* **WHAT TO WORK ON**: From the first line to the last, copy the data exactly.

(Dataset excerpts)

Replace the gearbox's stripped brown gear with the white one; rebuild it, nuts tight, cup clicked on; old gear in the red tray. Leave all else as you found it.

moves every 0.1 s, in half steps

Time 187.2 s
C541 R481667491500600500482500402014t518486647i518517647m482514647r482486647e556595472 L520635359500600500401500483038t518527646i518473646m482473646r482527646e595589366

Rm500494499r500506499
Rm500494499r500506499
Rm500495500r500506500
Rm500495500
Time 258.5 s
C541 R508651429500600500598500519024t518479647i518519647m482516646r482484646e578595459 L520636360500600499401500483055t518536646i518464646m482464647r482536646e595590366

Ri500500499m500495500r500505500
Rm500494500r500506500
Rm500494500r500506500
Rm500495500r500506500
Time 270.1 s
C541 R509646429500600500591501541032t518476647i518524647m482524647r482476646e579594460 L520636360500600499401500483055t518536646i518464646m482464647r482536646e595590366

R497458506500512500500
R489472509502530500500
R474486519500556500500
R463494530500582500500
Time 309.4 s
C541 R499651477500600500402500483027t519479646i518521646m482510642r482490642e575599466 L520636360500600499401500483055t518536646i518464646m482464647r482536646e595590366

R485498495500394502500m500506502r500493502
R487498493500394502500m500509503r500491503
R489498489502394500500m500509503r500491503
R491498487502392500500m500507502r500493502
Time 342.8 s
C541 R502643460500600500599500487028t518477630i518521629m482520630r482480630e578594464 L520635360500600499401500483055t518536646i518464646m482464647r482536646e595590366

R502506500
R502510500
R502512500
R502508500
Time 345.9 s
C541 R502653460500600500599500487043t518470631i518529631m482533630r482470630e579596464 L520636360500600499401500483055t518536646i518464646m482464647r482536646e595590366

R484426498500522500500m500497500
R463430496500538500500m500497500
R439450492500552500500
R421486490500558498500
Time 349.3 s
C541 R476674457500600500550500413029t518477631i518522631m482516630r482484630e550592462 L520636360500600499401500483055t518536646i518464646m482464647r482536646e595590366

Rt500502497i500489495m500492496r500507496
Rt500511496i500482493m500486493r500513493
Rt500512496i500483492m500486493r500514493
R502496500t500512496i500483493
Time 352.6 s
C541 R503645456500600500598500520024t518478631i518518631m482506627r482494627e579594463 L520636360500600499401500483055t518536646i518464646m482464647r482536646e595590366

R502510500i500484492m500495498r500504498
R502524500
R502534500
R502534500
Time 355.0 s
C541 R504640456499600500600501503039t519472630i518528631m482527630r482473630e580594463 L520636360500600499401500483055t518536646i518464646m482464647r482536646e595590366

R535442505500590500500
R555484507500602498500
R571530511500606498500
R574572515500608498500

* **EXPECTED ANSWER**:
Replace the gearbox's stripped brown gear with the white one; rebuild it, nuts tight, cup clicked on; old gear in the red tray. Leave all else as you found it.

moves every 0.1 s, in half steps

Time 187.2 s
C541 R481667491500600500482500402014t518486647i518517647m482514647r482486647e556595472 L520635359500600500401500483038t518527646i518473646m482473646r482527646e595589366

Rm500494499r500506499
Rm500494499r500506499
Rm500495500r500506500
Rm500495500
Time 258.5 s
C541 R508651429500600500598500519024t518479647i518519647m482516646r482484646e578595459 L520636360500600499401500483055t518536646i518464646m482464647r482536646e595590366

Ri500500499m500495500r500505500
Rm500494500r500506500
Rm500494500r500506500
Rm500495500r500506500
Time 270.1 s
C541 R509646429500600500591501541032t518476647i518524647m482524647r482476646e579594460 L520636360500600499401500483055t518536646i518464646m482464647r482536646e595590366

R497458506500512500500
R489472509502530500500
R474486519500556500500
R463494530500582500500
Time 309.4 s
C541 R499651477500600500402500483027t519479646i518521646m482510642r482490642e575599466 L520636360500600499401500483055t518536646i518464646m482464647r482536646e595590366

R485498495500394502500m500506502r500493502
R487498493500394502500m500509503r500491503
R489498489502394500500m500509503r500491503
R491498487502392500500m500507502r500493502
Time 342.8 s
C541 R502643460500600500599500487028t518477630i518521629m482520630r482480630e578594464 L520635360500600499401500483055t518536646i518464646m482464647r482536646e595590366

R502506500
R502510500
R502512500
R502508500
Time 345.9 s
C541 R502653460500600500599500487043t518470631i518529631m482533630r482470630e579596464 L520636360500600499401500483055t518536646i518464646m482464647r482536646e595590366

R484426498500522500500m500497500
R463430496500538500500m500497500
R439450492500552500500
R421486490500558498500
Time 349.3 s
C541 R476674457500600500550500413029t518477631i518522631m482516630r482484630e550592462 L520636360500600499401500483055t518536646i518464646m482464647r482536646e595590366

Rt500502497i500489495m500492496r500507496
Rt500511496i500482493m500486493r500513493
Rt500512496i500483492m500486493r500514493
R502496500t500512496i500483493
Time 352.6 s
C541 R503645456500600500598500520024t518478631i518518631m482506627r482494627e579594463 L520636360500600499401500483055t518536646i518464646m482464647r482536646e595590366

R502510500i500484492m500495498r500504498
R502524500
R502534500
R502534500
Time 355.0 s
C541 R504640456499600500600501503039t519472630i518528631m482527630r482473630e580594463 L520636360500600499401500483055t518536646i518464646m482464647r482536646e595590366

R535442505500590500500
R555484507500602498500
R571530511500606498500
R574572515500608498500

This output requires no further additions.